Abbreviations: β, estimation of the causal relationship between exposure and outcome; CI, confidence interval; GISCOME, Genetics of Ischemic Stroke Functional Outcome; IVW, inverse variance weighted; MR, Mendelian randomization; OR, odds ratio; SNV, single nucleotide variant.

^* p < 0.05.

4. Discussion

In this study, we analyzed variations in gut microbiota in patients with IS categorized into favorable and unfavorable 3‐month functional outcome groups. In the microbial communities of patients with unfavorable compared to favorable outcomes, α‐diversity analysis showed comparatively reduced bacterial richness, while β‐diversity analysis revealed structural differences characterized by an increase in opportunistic pathogens and a decrease in bacteria associated with positive recovery. Significant differences were also observed between the two groups in metabolic pathways and enzyme activity.

Certain factors directly influenced prognosis for the two groups, such as baseline NIHSS scores and the frequency of mechanical thrombectomy procedures. Additionally, more frequent in the unfavorable outcome group was enema use, which may affect gut microbiota composition [18], while constipation is a common post‐IS complication linked to poorer neurological outcomes, increased complications, and even mortality [19].
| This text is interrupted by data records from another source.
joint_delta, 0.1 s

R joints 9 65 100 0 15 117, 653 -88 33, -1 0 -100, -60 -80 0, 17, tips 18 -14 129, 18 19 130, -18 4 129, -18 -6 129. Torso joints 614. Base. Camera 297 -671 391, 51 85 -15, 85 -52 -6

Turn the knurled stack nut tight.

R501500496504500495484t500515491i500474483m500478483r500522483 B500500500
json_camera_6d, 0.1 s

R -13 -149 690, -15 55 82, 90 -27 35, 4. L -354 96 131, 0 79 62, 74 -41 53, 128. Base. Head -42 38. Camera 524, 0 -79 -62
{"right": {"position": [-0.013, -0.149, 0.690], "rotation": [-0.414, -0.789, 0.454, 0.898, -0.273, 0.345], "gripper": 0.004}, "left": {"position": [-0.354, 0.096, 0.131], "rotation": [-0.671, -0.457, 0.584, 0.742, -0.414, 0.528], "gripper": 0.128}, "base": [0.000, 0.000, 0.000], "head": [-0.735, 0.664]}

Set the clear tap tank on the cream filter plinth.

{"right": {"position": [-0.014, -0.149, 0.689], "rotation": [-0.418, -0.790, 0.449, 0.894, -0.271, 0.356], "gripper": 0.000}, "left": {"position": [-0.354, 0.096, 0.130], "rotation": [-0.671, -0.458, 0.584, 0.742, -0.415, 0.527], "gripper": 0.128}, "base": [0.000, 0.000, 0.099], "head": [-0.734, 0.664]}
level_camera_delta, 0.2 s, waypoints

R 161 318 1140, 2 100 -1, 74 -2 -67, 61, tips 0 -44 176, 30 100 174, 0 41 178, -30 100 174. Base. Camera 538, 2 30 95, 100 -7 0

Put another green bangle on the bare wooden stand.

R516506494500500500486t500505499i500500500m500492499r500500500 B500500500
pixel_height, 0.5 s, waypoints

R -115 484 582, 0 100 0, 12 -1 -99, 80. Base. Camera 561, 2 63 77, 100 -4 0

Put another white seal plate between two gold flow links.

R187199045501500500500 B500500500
Since gut microbiota composition and stroke outcomes are influenced by factors such as age and sex, we adjusted for these variables in our analyses [20]. Also accounted for was baseline neurological severity (evaluated using the NIHSS), as it is the most reliable predictor of 3‐month outcomes [21]. Stroke etiology was likewise taken into account, as certain subtypes (e.g., cardioembolic stroke) are associated with poorer outcomes. Although we pre‐specified these confounding factors to minimize bias, residual confounding may still exist.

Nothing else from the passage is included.